CAUTION: If using (2) for replay mitigation, withdrawing / transferring buyToken from the receiver's address may invalidate the replay mitigation.

Usage

Example: Alice wants to sell 10 WETH for DAI, starting at a price of 2000 DAI/ETH, decreasing by 100 DAI/WETH every 5 mins, for a total of 10 steps, starting at Sunday, October 1, 2023 6:11:37 GMT+00:00 (unix timestamp: 1696140697), with the price reducing by 5% every 5 mins.
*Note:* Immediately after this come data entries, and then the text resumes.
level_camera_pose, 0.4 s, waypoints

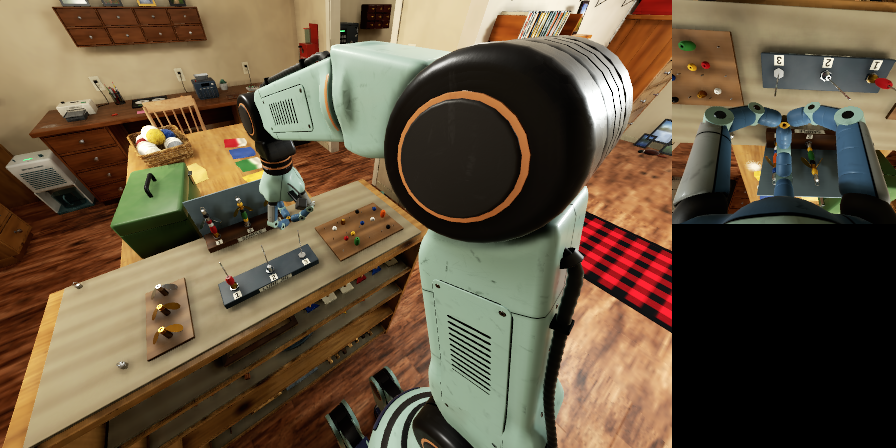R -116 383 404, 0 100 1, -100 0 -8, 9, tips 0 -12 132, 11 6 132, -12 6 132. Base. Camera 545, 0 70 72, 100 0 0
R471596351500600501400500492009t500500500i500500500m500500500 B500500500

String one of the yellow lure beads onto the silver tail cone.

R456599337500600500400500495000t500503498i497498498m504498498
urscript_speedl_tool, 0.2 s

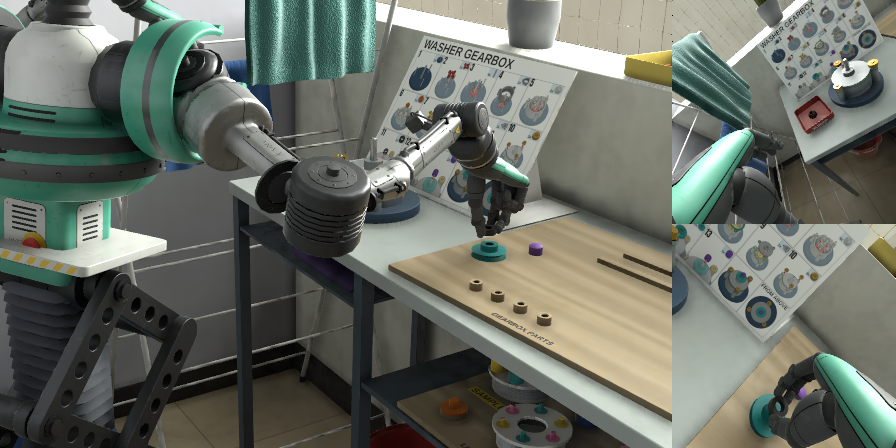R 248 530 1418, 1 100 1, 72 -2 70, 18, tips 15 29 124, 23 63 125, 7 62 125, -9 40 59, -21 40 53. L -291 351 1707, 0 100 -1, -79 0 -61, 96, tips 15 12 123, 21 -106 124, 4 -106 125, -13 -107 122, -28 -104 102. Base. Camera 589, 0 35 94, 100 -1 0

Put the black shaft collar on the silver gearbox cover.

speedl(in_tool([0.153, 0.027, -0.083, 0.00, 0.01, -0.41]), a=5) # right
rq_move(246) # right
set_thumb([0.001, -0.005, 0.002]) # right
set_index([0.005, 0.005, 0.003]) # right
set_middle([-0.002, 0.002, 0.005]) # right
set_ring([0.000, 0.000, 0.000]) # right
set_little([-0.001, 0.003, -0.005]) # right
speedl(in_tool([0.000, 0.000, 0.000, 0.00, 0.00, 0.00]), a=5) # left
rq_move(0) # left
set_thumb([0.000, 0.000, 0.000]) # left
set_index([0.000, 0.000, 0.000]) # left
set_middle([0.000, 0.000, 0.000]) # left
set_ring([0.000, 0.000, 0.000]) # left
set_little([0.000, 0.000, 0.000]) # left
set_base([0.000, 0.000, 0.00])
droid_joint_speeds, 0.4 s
Alice presently has 50000 DAI in her wallet.

  • sellToken: WETH
  • buyToken: DAI
  • receiver: address(alice)
  • sellAmount: 10 * 10**18 // 10 WETH
  • appData: keccak256('dutch')
  • startTime: 1696140697 // Sunday, October 1, 2023 6:11:37 GMT+00:00
  • startBuyAmount: 20000 * 10**18 // 20000 DAI for 10 WETH
  • stepDuration: 300 // 5 mins
  • stepDiscount: 500 // 5%
  • numSteps: 10 // 10 steps
  • buyTokenBalance: 50000 * 10**18 // 50000 DAI initially in Alice's wallet

To create the Dutch auction order:

  1. ABI-Encode the IConditionalOrder.ConditionalOrderParams struct with:
    • handler: set the the DutchAuction smart contract deployment.
    • salt: set to a unique value (recommended: cryptographically random).
    • staticInput: set to the ABI-encoded DutchAuction.Data struct.
  2. Use the struct from (1) as either a Merkle leaf, or with ComposableCoW.create to create a single conditional order.
  3. Approve GPv2VaultRelayer to spend sellAmount of user's sellToken tokens (in the example above, GPv2VaultRelayer should be approved to spend 10 WETH).

NOTE: When calling ComposableCoW.create, setting dispatch = true will cause ComposableCoW to emit event logs that are indexed by the watch-tower automatically. If you wish to maintain a private order (and will submit to the CoW Protocol API through your own infrastructure, you may set dispatch to false).

Fortunately, when using Safe, it is possible to batch together all the above calls to perform these steps atomically, and in doing so optimising on gas consumption and UX.